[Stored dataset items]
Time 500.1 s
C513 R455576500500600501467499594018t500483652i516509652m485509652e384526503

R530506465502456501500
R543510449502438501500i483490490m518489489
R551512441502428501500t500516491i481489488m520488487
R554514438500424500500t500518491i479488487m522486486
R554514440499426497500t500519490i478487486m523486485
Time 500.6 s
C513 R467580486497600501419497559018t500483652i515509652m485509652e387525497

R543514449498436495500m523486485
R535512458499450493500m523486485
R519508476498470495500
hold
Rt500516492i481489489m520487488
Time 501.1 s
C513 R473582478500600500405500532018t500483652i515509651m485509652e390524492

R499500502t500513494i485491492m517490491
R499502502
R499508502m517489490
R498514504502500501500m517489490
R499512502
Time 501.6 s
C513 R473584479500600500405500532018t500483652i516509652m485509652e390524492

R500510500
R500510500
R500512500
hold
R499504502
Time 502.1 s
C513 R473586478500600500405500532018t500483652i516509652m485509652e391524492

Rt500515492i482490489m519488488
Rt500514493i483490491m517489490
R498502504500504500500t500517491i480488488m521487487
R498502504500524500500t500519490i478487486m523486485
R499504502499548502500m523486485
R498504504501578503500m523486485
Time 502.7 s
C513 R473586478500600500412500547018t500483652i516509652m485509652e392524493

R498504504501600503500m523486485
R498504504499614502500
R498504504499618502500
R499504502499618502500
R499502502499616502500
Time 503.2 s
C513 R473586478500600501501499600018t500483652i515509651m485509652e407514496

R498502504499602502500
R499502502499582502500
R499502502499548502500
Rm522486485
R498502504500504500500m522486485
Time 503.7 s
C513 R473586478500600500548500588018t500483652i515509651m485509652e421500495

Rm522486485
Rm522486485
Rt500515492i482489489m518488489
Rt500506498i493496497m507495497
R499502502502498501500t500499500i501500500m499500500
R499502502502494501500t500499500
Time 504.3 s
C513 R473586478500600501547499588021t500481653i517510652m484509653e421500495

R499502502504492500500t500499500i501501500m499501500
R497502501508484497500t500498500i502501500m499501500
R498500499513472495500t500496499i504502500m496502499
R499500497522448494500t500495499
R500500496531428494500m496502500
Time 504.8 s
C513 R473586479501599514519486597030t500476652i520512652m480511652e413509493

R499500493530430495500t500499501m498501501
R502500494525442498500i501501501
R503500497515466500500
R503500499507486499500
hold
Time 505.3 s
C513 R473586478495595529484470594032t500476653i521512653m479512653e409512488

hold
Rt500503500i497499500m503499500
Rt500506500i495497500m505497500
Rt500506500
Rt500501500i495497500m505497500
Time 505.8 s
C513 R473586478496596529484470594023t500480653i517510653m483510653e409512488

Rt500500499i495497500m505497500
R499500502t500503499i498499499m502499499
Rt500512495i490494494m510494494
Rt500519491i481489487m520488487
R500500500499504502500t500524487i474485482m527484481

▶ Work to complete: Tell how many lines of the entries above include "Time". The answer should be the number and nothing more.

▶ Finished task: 12